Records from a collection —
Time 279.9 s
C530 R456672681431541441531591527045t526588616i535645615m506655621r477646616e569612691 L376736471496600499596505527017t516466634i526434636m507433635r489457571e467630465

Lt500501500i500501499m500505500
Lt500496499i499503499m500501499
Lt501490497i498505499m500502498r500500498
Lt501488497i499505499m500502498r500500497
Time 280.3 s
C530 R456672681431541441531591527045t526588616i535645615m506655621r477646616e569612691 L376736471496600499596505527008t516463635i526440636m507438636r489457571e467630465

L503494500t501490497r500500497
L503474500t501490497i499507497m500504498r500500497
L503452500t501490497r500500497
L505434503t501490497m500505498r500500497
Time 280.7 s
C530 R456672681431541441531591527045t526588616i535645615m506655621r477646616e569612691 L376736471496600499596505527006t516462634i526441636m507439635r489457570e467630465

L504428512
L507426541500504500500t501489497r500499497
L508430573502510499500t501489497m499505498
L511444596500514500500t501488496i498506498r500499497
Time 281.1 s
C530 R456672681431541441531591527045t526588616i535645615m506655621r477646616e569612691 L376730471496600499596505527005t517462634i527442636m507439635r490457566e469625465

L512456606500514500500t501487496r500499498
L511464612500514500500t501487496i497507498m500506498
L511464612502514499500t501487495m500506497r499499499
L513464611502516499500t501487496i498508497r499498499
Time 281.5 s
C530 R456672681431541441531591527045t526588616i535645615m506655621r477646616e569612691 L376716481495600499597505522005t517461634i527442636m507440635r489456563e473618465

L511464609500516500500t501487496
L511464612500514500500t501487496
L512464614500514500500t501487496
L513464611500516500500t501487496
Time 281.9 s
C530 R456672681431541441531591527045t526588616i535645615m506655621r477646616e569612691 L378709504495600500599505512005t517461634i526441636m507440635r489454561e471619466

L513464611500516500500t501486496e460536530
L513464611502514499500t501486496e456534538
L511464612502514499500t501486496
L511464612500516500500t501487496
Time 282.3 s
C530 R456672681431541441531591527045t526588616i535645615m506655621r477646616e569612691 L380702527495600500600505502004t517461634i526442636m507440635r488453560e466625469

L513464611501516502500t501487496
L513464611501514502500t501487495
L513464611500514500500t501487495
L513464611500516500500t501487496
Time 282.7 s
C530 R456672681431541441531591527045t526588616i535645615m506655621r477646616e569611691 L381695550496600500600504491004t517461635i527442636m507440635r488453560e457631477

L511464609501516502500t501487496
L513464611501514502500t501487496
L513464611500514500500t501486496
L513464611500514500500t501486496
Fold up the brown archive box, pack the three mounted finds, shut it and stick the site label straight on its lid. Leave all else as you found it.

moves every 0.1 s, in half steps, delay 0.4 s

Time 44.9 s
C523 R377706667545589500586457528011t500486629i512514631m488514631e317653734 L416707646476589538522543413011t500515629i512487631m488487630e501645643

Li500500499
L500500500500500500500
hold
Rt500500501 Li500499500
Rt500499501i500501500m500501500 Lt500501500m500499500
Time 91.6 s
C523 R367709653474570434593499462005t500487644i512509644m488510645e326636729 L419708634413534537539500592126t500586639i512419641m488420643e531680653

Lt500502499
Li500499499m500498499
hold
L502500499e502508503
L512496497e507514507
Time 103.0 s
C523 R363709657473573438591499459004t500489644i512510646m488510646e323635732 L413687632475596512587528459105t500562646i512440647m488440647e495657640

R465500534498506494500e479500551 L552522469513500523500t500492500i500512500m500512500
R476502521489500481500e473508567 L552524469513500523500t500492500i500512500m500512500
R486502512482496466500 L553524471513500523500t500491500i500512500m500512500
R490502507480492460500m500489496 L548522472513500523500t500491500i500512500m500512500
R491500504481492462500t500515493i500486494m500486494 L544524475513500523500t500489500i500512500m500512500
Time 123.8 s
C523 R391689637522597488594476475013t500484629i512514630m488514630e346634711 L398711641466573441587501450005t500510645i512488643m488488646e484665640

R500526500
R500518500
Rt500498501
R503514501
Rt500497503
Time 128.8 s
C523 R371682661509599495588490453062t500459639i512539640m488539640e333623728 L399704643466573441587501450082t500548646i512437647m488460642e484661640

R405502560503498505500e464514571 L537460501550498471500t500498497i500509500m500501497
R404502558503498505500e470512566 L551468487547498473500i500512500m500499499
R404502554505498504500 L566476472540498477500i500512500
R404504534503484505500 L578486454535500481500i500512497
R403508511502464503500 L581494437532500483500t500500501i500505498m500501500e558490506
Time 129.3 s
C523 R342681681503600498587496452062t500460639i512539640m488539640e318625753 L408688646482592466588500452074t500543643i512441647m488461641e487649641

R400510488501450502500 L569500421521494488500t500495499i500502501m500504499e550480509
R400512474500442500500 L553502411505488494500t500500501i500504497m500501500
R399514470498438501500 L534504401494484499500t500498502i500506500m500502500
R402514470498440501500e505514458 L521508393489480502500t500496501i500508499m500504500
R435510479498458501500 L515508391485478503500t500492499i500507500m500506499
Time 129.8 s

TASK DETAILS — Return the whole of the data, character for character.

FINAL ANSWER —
Time 279.9 s
C530 R456672681431541441531591527045t526588616i535645615m506655621r477646616e569612691 L376736471496600499596505527017t516466634i526434636m507433635r489457571e467630465

Lt500501500i500501499m500505500
Lt500496499i499503499m500501499
Lt501490497i498505499m500502498r500500498
Lt501488497i499505499m500502498r500500497
Time 280.3 s
C530 R456672681431541441531591527045t526588616i535645615m506655621r477646616e569612691 L376736471496600499596505527008t516463635i526440636m507438636r489457571e467630465

L503494500t501490497r500500497
L503474500t501490497i499507497m500504498r500500497
L503452500t501490497r500500497
L505434503t501490497m500505498r500500497
Time 280.7 s
C530 R456672681431541441531591527045t526588616i535645615m506655621r477646616e569612691 L376736471496600499596505527006t516462634i526441636m507439635r489457570e467630465

L504428512
L507426541500504500500t501489497r500499497
L508430573502510499500t501489497m499505498
L511444596500514500500t501488496i498506498r500499497
Time 281.1 s
C530 R456672681431541441531591527045t526588616i535645615m506655621r477646616e569612691 L376730471496600499596505527005t517462634i527442636m507439635r490457566e469625465

L512456606500514500500t501487496r500499498
L511464612500514500500t501487496i497507498m500506498
L511464612502514499500t501487495m500506497r499499499
L513464611502516499500t501487496i498508497r499498499
Time 281.5 s
C530 R456672681431541441531591527045t526588616i535645615m506655621r477646616e569612691 L376716481495600499597505522005t517461634i527442636m507440635r489456563e473618465

L511464609500516500500t501487496
L511464612500514500500t501487496
L512464614500514500500t501487496
L513464611500516500500t501487496
Time 281.9 s
C530 R456672681431541441531591527045t526588616i535645615m506655621r477646616e569612691 L378709504495600500599505512005t517461634i526441636m507440635r489454561e471619466

L513464611500516500500t501486496e460536530
L513464611502514499500t501486496e456534538
L511464612502514499500t501486496
L511464612500516500500t501487496
Time 282.3 s
C530 R456672681431541441531591527045t526588616i535645615m506655621r477646616e569612691 L380702527495600500600505502004t517461634i526442636m507440635r488453560e466625469

L513464611501516502500t501487496
L513464611501514502500t501487495
L513464611500514500500t501487495
L513464611500516500500t501487496
Time 282.7 s
C530 R456672681431541441531591527045t526588616i535645615m506655621r477646616e569611691 L381695550496600500600504491004t517461635i527442636m507440635r488453560e457631477

L511464609501516502500t501487496
L513464611501514502500t501487496
L513464611500514500500t501486496
L513464611500514500500t501486496
Fold up the brown archive box, pack the three mounted finds, shut it and stick the site label straight on its lid. Leave all else as you found it.

moves every 0.1 s, in half steps, delay 0.4 s

Time 44.9 s
C523 R377706667545589500586457528011t500486629i512514631m488514631e317653734 L416707646476589538522543413011t500515629i512487631m488487630e501645643

Li500500499
L500500500500500500500
hold
Rt500500501 Li500499500
Rt500499501i500501500m500501500 Lt500501500m500499500
Time 91.6 s
C523 R367709653474570434593499462005t500487644i512509644m488510645e326636729 L419708634413534537539500592126t500586639i512419641m488420643e531680653

Lt500502499
Li500499499m500498499
hold
L502500499e502508503
L512496497e507514507
Time 103.0 s
C523 R363709657473573438591499459004t500489644i512510646m488510646e323635732 L413687632475596512587528459105t500562646i512440647m488440647e495657640

R465500534498506494500e479500551 L552522469513500523500t500492500i500512500m500512500
R476502521489500481500e473508567 L552524469513500523500t500492500i500512500m500512500
R486502512482496466500 L553524471513500523500t500491500i500512500m500512500
R490502507480492460500m500489496 L548522472513500523500t500491500i500512500m500512500
R491500504481492462500t500515493i500486494m500486494 L544524475513500523500t500489500i500512500m500512500
Time 123.8 s
C523 R391689637522597488594476475013t500484629i512514630m488514630e346634711 L398711641466573441587501450005t500510645i512488643m488488646e484665640

R500526500
R500518500
Rt500498501
R503514501
Rt500497503
Time 128.8 s
C523 R371682661509599495588490453062t500459639i512539640m488539640e333623728 L399704643466573441587501450082t500548646i512437647m488460642e484661640

R405502560503498505500e464514571 L537460501550498471500t500498497i500509500m500501497
R404502558503498505500e470512566 L551468487547498473500i500512500m500499499
R404502554505498504500 L566476472540498477500i500512500
R404504534503484505500 L578486454535500481500i500512497
R403508511502464503500 L581494437532500483500t500500501i500505498m500501500e558490506
Time 129.3 s
C523 R342681681503600498587496452062t500460639i512539640m488539640e318625753 L408688646482592466588500452074t500543643i512441647m488461641e487649641

R400510488501450502500 L569500421521494488500t500495499i500502501m500504499e550480509
R400512474500442500500 L553502411505488494500t500500501i500504497m500501500
R399514470498438501500 L534504401494484499500t500498502i500506500m500502500
R402514470498440501500e505514458 L521508393489480502500t500496501i500508499m500504500
R435510479498458501500 L515508391485478503500t500492499i500507500m500506499
Time 129.8 s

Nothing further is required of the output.